A guide to the validity and reliability of psychometrics
With more and more businesses opting to incorporate a psychometric test in their recruitment process, it’s becoming increasingly important to ensure that the assessment you’re using is scientifically robust. At the end of the day, the whole point of including psychometrics is to make better and quicker hiring decisions — if they’re not accurate, they’re a waste of time and money!
In order to find out which assessments are accurate, psychologists use measures like validity and reliability. Together, they serve as indicators for the quality of the test, so it’s essential you understand the term and ask a potential vendor for details — an assessment with high validity and reliability is one that you can safely use to help determine which candidate should be hired. But what do reliability and validity actually mean?
What are reliability and validity?
Measuring scientific tools has always been central to their accuracy and usefulness. Reliability and validity are the main measurement of psychometric tests — without knowing how reliable and valid your assessment is before purchasing it, you may be given bad or capricious results. But what are validity and reliability, and what’s the difference between them?
Validity
Simply put, psychometric validity is the degree to which the assessment measures what it claims to measure. It’s the answer to the question ‘to what extent do the results of this test indicate what they purport to measure?’.
Reliability
Psychometric reliability is the potential of the assessment to reproduce a result consistently. In other words, a reliable assessment will give the same person similar results regardless of the time, atmosphere, or circumstances.
What’s the difference between validity and reliability?
Albeit connected, validity and reliability indicate two separate types of accuracy. While validity requires reliability, an assessment can be reliable but not valid: for example, someone taking the test might score very high for ‘extraversion’ every time — this means the test can be reproduced (indicating it is reliable), but if the candidate is not actually extraverted, it won’t be valid.
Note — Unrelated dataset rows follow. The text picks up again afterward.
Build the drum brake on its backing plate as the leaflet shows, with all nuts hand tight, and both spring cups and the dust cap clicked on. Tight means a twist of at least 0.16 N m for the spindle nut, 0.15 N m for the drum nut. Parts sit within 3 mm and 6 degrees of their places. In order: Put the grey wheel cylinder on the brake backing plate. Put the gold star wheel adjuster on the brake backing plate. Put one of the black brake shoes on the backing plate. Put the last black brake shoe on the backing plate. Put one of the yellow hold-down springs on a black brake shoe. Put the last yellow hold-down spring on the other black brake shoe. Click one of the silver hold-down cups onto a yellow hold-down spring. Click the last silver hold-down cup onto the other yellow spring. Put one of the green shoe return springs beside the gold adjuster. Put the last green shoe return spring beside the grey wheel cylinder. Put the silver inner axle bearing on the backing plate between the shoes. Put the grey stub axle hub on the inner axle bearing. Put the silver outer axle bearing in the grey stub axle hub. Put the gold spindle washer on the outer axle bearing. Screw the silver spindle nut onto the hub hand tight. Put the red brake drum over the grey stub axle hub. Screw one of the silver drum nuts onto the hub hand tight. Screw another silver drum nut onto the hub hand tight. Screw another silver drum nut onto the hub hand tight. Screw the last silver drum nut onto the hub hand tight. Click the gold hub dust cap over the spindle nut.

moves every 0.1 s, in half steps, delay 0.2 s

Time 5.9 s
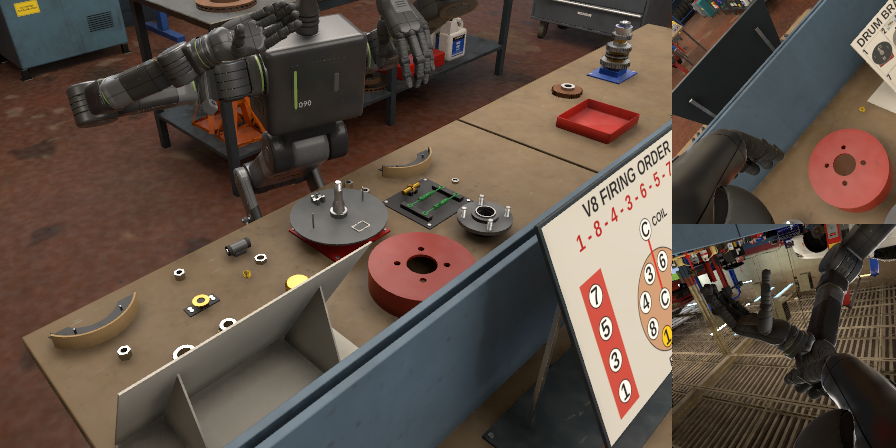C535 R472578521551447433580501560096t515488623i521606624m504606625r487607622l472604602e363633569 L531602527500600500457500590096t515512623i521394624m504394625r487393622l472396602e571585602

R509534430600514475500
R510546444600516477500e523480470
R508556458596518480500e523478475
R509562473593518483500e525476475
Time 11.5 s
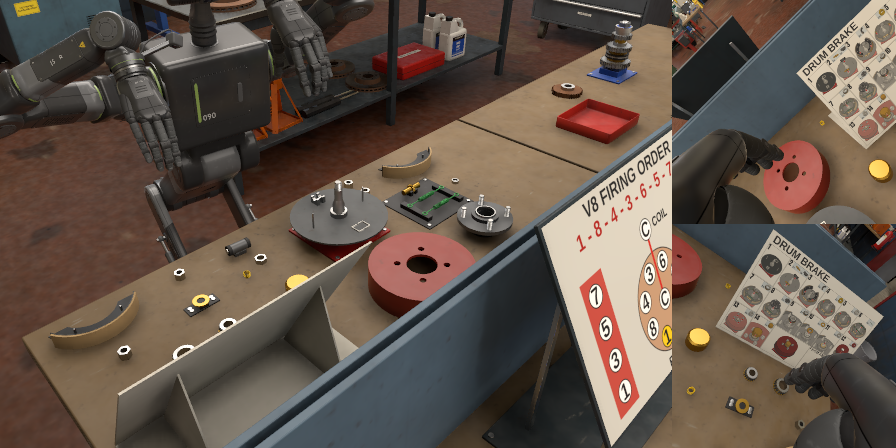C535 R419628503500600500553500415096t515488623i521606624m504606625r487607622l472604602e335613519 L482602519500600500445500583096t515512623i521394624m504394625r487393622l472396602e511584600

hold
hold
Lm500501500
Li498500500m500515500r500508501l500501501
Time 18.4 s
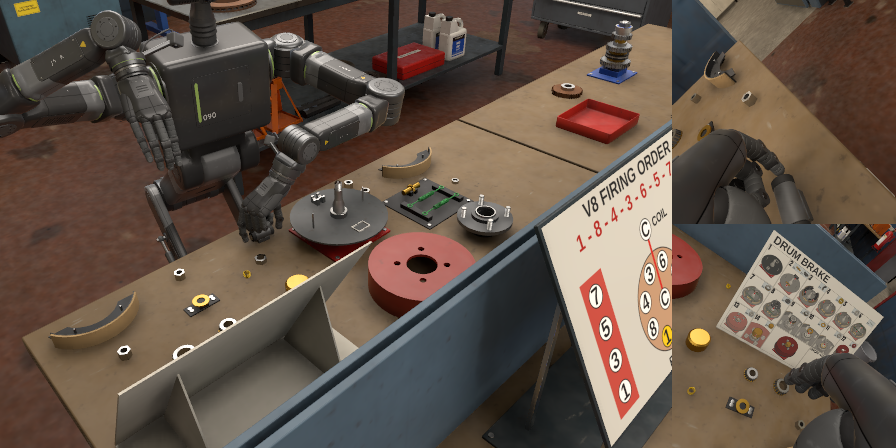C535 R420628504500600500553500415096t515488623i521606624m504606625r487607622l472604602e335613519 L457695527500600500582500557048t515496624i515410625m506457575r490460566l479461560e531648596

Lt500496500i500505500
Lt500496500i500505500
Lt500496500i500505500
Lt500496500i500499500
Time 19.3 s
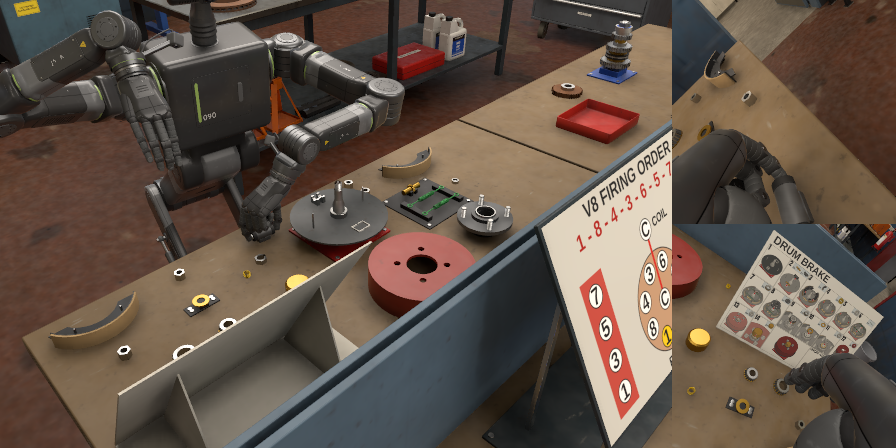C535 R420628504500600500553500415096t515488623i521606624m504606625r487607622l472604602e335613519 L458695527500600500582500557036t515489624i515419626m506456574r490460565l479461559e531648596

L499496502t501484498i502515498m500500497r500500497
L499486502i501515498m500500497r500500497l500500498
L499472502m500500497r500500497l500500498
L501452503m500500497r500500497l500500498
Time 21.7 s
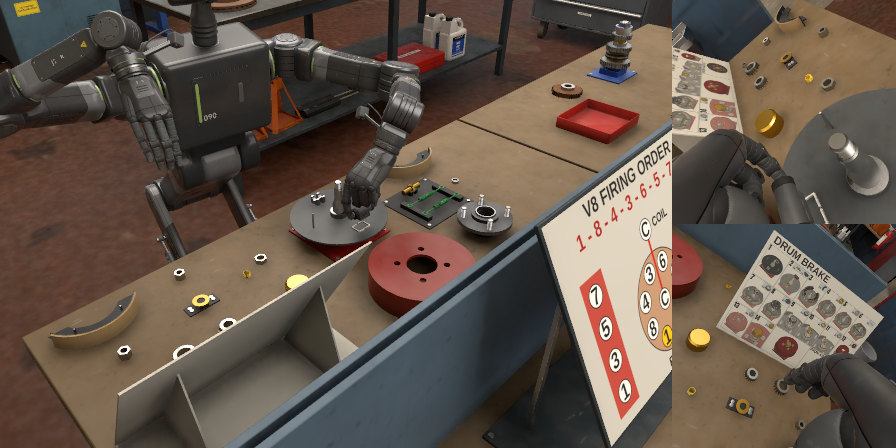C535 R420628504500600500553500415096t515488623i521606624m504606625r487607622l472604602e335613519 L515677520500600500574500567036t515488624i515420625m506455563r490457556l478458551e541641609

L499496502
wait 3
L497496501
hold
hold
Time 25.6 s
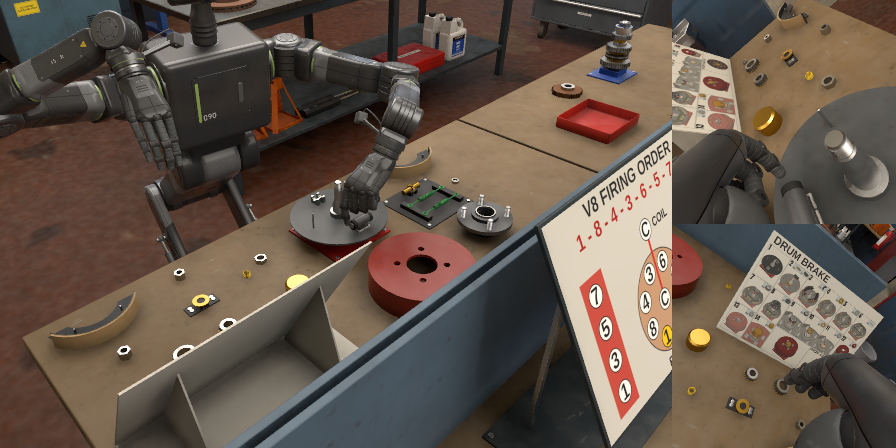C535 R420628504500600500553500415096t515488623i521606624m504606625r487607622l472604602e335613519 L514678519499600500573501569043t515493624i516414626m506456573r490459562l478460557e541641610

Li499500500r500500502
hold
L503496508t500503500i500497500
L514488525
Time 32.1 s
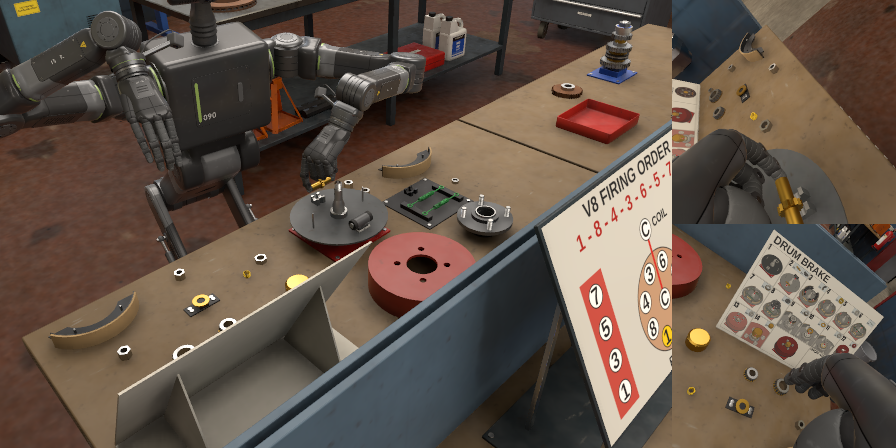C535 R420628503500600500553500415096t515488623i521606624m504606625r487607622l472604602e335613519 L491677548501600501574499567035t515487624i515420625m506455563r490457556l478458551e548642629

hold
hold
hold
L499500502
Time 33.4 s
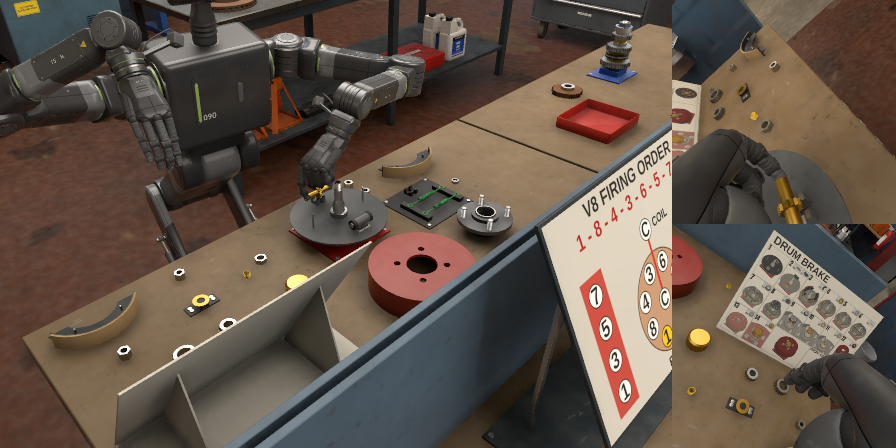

If you require a less amorphous example, imagine an armed police officer at a gun range. Their goal is to hit the target (validity), every time (reliability). If they hit the heart every single time, they are a fantastic marksperson — they are both valid and reliable shooters. However, if they consistently hit the shoulder, while they are reliable shooters, they are not valid. Alternatively, if they hit the heart with every 5th attempt, they would not be valid nor reliable.
Why are psychometric reliability and validity important?
It’s not an exaggeration to say that, without reliability and validity, psychometric tests are pointless. The whole purpose of using an assessment is to inform your decision-making process with hard evidence — objective and scientific. If the assessment you’ve picked is not highly valid and reliable, you are simply not getting objective and scientific data. This is why it’s so important to both understand the terminology, but also request information from a vendor before you make your purchase.
How to tell if a psychometric assessment is valid?
As you can see, validity is extremely important for psychometric testing. An assessment that has low validity will cause more harm than good, as it will change your perception of a candidate in a way that does not correlate to their real self, pretty much missing the point of introducing psychometrics into your hiring process in the first place.
What factors influence psychometric validity?
In psychometrics, validity means ensuring that the results accurately reflect a person’s traits, behaviours, and cognitive abilities (depending on the type of assessment). The questions and words that are used to describe certain qualities, for example, could have an important impact on the validity of psychometric tests.
One of the biggest downfalls when it comes to validity in psychometrics is the sample of participants during the design stage. Age, gender, language, culture — the list goes on — are all factors in the way we understand, analyse, and output information. Focusing on one group of people with similar characteristics is a simple way to make the assessment not only biased, but also non-valid, as it only applies to one population. Instead, psychologists must opt for a large and heterogeneous sample to show that their assessment is valid across time, space, and cultures.
How is psychometric validity measured?
Validity is measured by a variety of data points and insights based on the relationship between the test and the personality traits it evaluates. There are a number of types of validity, each stressing a different type of accuracy which can be measured with different data points. To show that an assessment is, in fact, valid, psychologists must show it is valid across multiple forms, especially for more recent assessments and less established psychological constructs.
Types of psychometric validity
- Content validity: The degree to which the content (for example, items/questions or subsections) adequately reflects the relevant construct.
- Face validity: The degree to which a tool appears to be an adequate reflection of what it is supposed to measure. Of course, this is a very weak type of validity — it’s important, but not adequate just on its own.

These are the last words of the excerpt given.